Hosten joined Bob Hope on his annual tour to U.S. forces overseas and made numerous other personal appearances all over the world with quiet dignity despite the controversy surrounding her victory. In 1971, a Grenada 15-cent postage stamp was issued to commemorate her victory.

Hosten then worked with Air Canada in customer relations, and married David Craig, an IT Manager with IBM. They lived in Bermuda until 1973, when they moved to Ontario, Canada. Coincidentally, Bermuda's Gina Swainson became the second black Miss World in Miss World 1979 (or third if including Carole Joan Crawford).

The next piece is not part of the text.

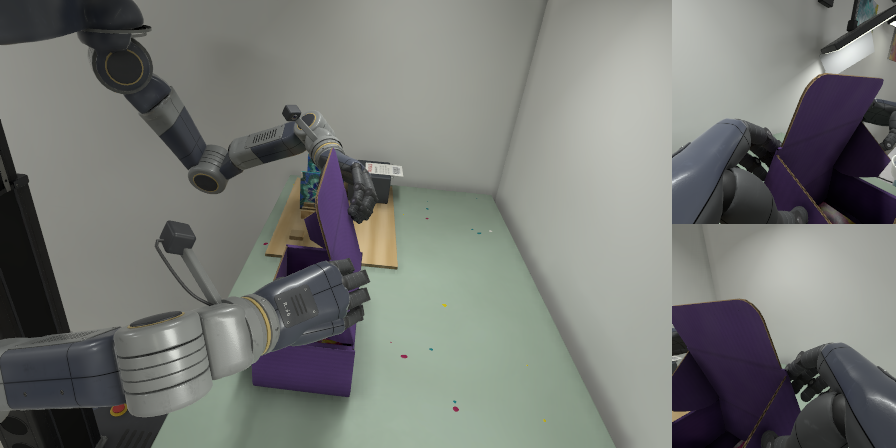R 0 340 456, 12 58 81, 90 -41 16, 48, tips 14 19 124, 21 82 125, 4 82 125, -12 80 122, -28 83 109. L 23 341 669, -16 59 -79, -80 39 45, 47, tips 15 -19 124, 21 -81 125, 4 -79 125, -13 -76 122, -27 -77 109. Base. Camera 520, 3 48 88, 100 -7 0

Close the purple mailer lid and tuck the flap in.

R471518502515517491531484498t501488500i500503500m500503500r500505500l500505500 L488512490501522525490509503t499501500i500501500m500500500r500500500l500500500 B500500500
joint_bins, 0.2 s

Hosten earned a Masters of Arts in Political Science and International Relations from Carleton University, Ottawa. She has two children, a daughter: Sophia Craig, and son: Beau Craig. Jennifer Hosten Craig was High Commissioner to Canada from Grenada from 1978 to 1981. In 1998 she served as Technical Adviser on Trade to the Organization of Eastern Caribbean States (OECS) while living on the island of Saint Lucia. More recently she worked as a Canadian diplomat (Aid Division) at the Canadian High Commission in Dhaka, Bangladesh before returning to the Caribbean.

In 1992 she published an academic study, The Effect of a North American Free Trade Agreement on the Commonwealth Caribbean.

Hosten opened Jenny's Place, beachfront studio apartments on Grand Anse Beach in Grenada, in August 2005.

In late 2006, Hosten was appointed the National Director of the Miss Grenada World Contest. The event took place on 31 March 2007, and chose only the third Grenadian woman in history to compete at the Miss World finals.

Her autobiography, Beyond Miss World, was published in 2008.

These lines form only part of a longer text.